The Most Interesting Genome in the World
Dear Pacbio,
We like to propose to sequence the genome of your bioinformatician Jason Chin for your ‘The Most Interesting Genome in the World’ contest. Only picture of him available online is shown below.
Jason Chin has been writing amazing open access assembly programs including HGAP, PBdagcon and more recently Falcon. We heard that even your long-read competitor, who pronounced Pacbio dead, uses his programs in their analysis.
Sequencing his genome will help us discover the bioinformatics gene, which we will transfect inside the brain cells of every young biology student to make sure they can assemble long, noisy reads. Or we can even do CRISPR/cas, which seems to be the hottest thing around these days. Going forward, we can even expand this into a larger GWAS project involving those who understand the importance of long reads and those who do not.
As you can see, the possibilities are endless with this small initial investment. Therefore, we earnestly request you to give serious consideration to our proposal.
Sincerely,
Homolog.us Team
-———————————————————
What is pbdagcon?
pbdagcon is a tool that implements DAGCon (Directed Acyclic Graph Consensus) which is a sequence consensus algorithm based on using directed acyclic graphs to encode multiple sequence alignment.
It uses the alignment information from blasr to align sequence reads to a “backbone” sequence.
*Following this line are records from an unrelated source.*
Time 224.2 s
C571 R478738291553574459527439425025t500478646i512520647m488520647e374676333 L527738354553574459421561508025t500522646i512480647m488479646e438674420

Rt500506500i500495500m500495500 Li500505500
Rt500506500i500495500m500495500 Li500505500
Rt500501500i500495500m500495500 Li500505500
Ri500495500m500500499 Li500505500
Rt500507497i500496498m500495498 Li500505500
Based on the underlying alignment directed acyclic graph (DAG), it will be able to use the new information from the reads to find the discrepancies between the reads and the “backbone” sequences. A dynamic programming process is then applied to the DAG to find the optimum sequence of bases as the consensus. The new consensus can be used as a new backbone sequence to iteratively improve the consensus quality.
While the code is developed for processing PacBio(TM) raw sequence data, the algorithm can be used for general consensus purpose. Currently, it only takes FASTA input. For shorter read sequences, one might need to adjust the blasr alignment parameters to get the alignment string properly.
The code and the underlying graphical data structure have been used for some algorithm development prototyping including phasing reads, pre-assembly and a work around to generate consensus from intermediate Celera Assembler outputs.
The initial graphical algorithm was a pure python implementation. Cython was then use to speed it up.
Check out the example/ directory to see how to use it.
Falcon
Falcon: a set of tools for fast aligning long reads for consensus and assembly
The Falcon tool kit is a set of simple code collection which I use for studying efficient assembly algorithm for haploid and diploid genomes. It has some back-end code implemented in C for speed and some simple front-end written in Python for convenience.